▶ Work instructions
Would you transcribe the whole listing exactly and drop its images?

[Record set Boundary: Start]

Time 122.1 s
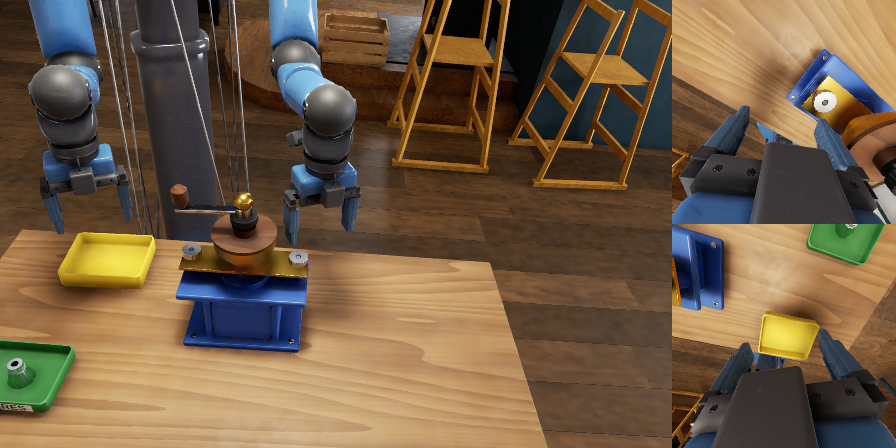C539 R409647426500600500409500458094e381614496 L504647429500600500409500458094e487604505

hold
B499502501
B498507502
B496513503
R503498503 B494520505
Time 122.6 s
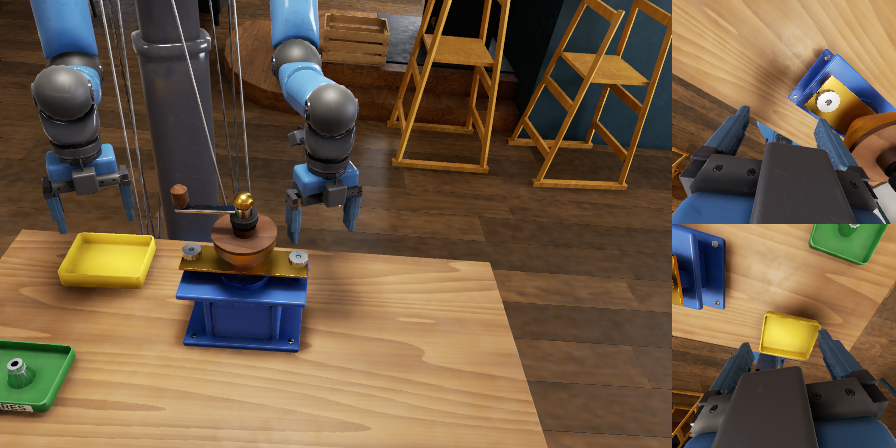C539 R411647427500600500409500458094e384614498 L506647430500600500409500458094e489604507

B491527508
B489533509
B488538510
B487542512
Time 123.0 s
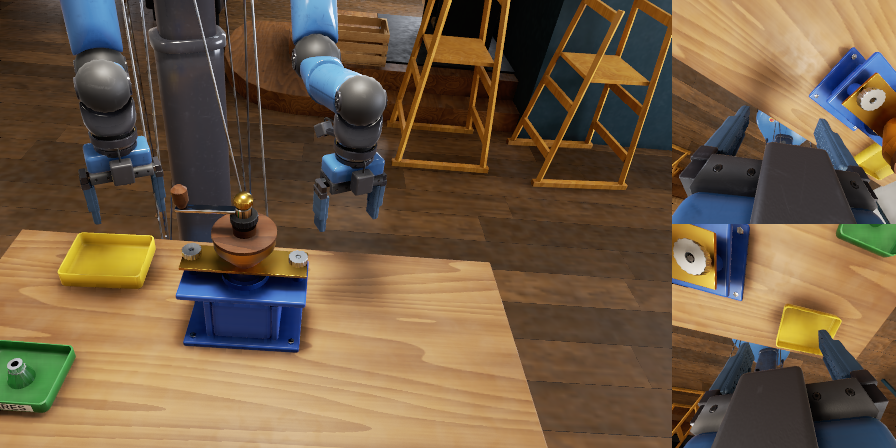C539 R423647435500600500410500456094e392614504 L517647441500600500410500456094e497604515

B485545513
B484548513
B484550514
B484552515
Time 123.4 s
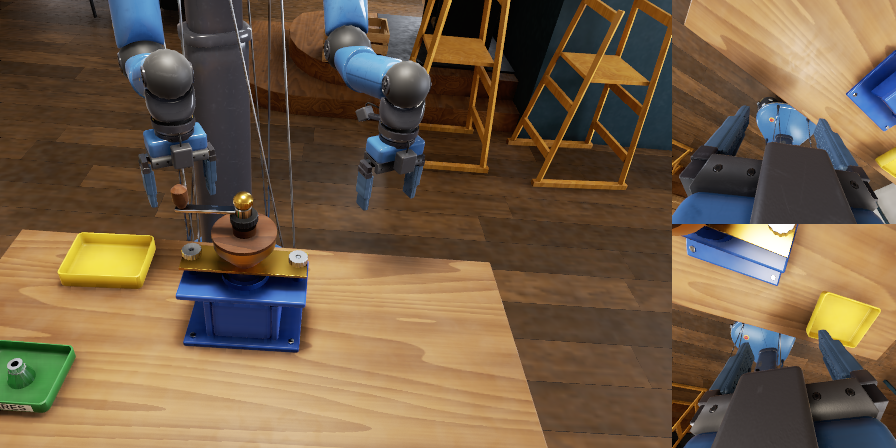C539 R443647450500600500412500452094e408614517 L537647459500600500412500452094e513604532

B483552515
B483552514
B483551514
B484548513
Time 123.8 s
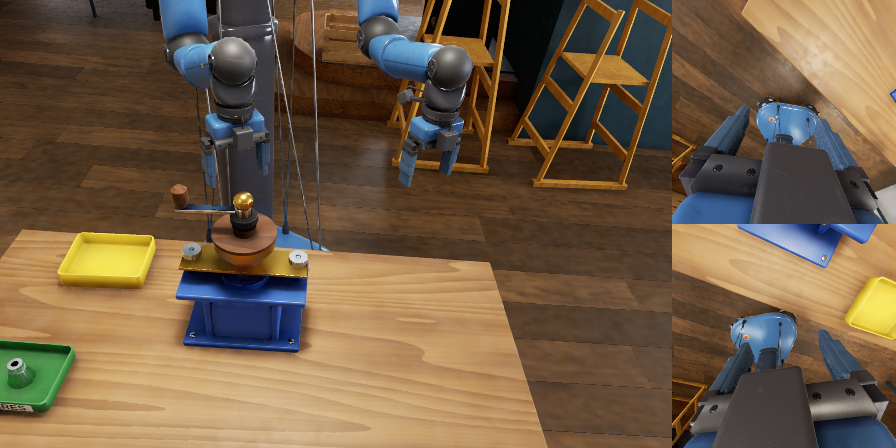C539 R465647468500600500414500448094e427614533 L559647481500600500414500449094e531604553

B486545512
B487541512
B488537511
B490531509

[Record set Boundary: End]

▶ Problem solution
Time 122.1 s
C539 R409647426500600500409500458094e381614496 L504647429500600500409500458094e487604505

hold
B499502501
B498507502
B496513503
R503498503 B494520505
Time 122.6 s
C539 R411647427500600500409500458094e384614498 L506647430500600500409500458094e489604507

B491527508
B489533509
B488538510
B487542512
Time 123.0 s
C539 R423647435500600500410500456094e392614504 L517647441500600500410500456094e497604515

B485545513
B484548513
B484550514
B484552515
Time 123.4 s
C539 R443647450500600500412500452094e408614517 L537647459500600500412500452094e513604532

B483552515
B483552514
B483551514
B484548513
Time 123.8 s
C539 R465647468500600500414500448094e427614533 L559647481500600500414500449094e531604553

B486545512
B487541512
B488537511
B490531509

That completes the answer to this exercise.